Sen also leads the regenerative medicine and engineering scientific pillar of the IU Precision Health Initiative and is lead author on the new publication.

“This small silicone chip enables nanotechnology that can change the function of living body parts,” he said. “For example, if someone’s blood vessels were damaged because of a traffic accident and they need blood supply, we can’t rely on the pre-existing blood vessel anymore because that is crushed, but we can convert the skin tissue into blood vessels and rescue the limb at risk.”

In the Nature Protocols report, researchers published engineering details about how the chip is manufactured.

Sen said this manufacturing information will lead to further development of the chip in hopes that it will someday be used clinically in many settings around the world.
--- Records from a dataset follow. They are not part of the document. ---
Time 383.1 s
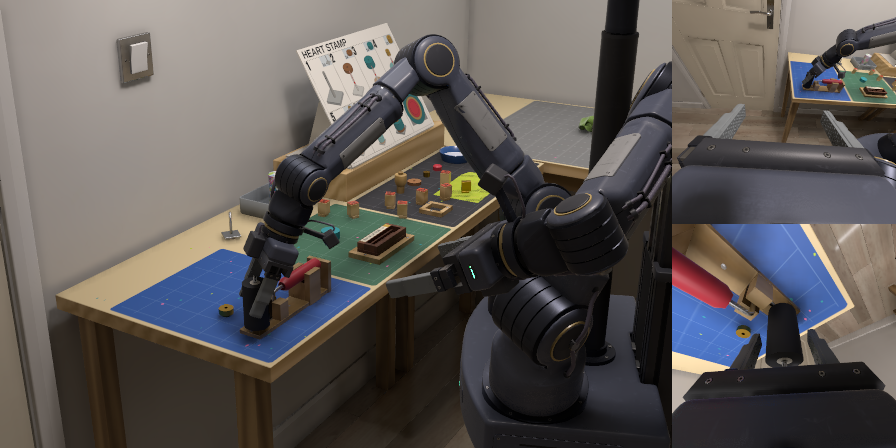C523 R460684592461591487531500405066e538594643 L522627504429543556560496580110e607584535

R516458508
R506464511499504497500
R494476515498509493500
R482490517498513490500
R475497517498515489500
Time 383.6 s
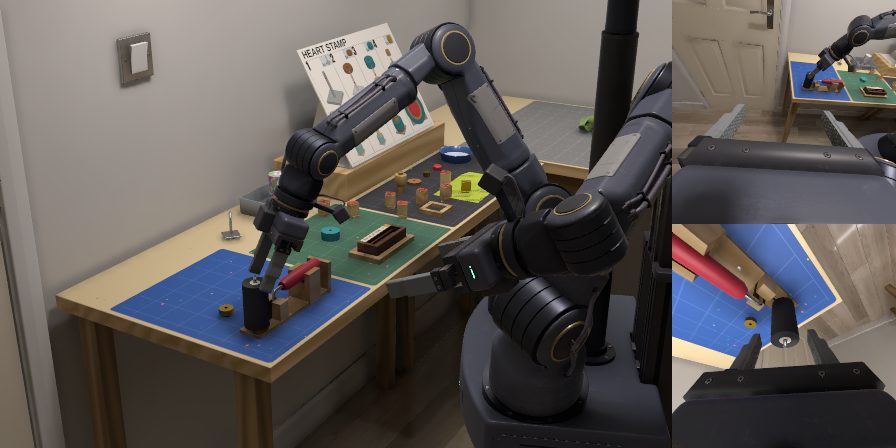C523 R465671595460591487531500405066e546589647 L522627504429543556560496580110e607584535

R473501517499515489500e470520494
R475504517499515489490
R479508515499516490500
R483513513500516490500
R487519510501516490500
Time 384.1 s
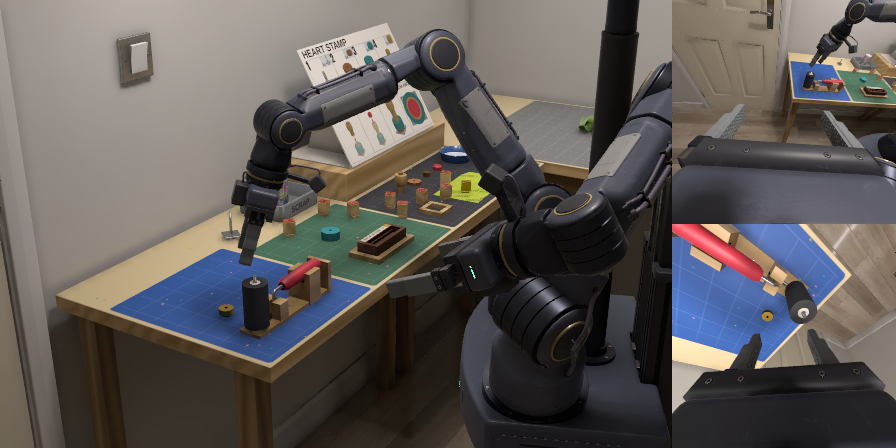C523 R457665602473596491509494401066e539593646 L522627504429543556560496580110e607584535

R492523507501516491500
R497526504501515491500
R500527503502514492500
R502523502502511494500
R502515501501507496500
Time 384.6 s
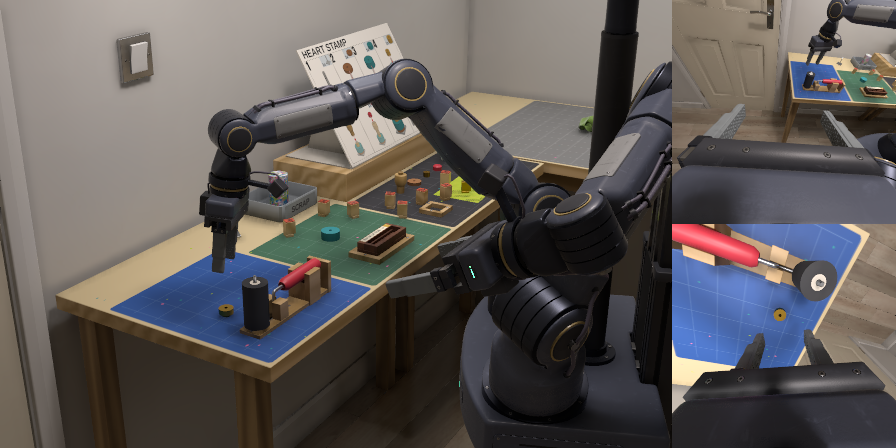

“This is about the engineering and manufacturing of the chip,” he said. “The chip’s nanofabrication process typically takes five to six days and, with the help of this report, can be achieved by anyone skilled in the art.”

Sen said he hopes to seek FDA approval for the chip within a year. Once it receives FDA approval, the device could be used for clinical research in people, including patients in hospitals, health centers and emergency rooms, as well as in other emergency situations by first responders or the military.

Other study authors include Yi XuanSubhadip Ghatak, Andrew Clark, Zhigang LiSavita Khanna, Dongmin Pak, Mangilal Agarwal and Sashwati Roy, all of IU, and Peter Duda of the University of Chicago.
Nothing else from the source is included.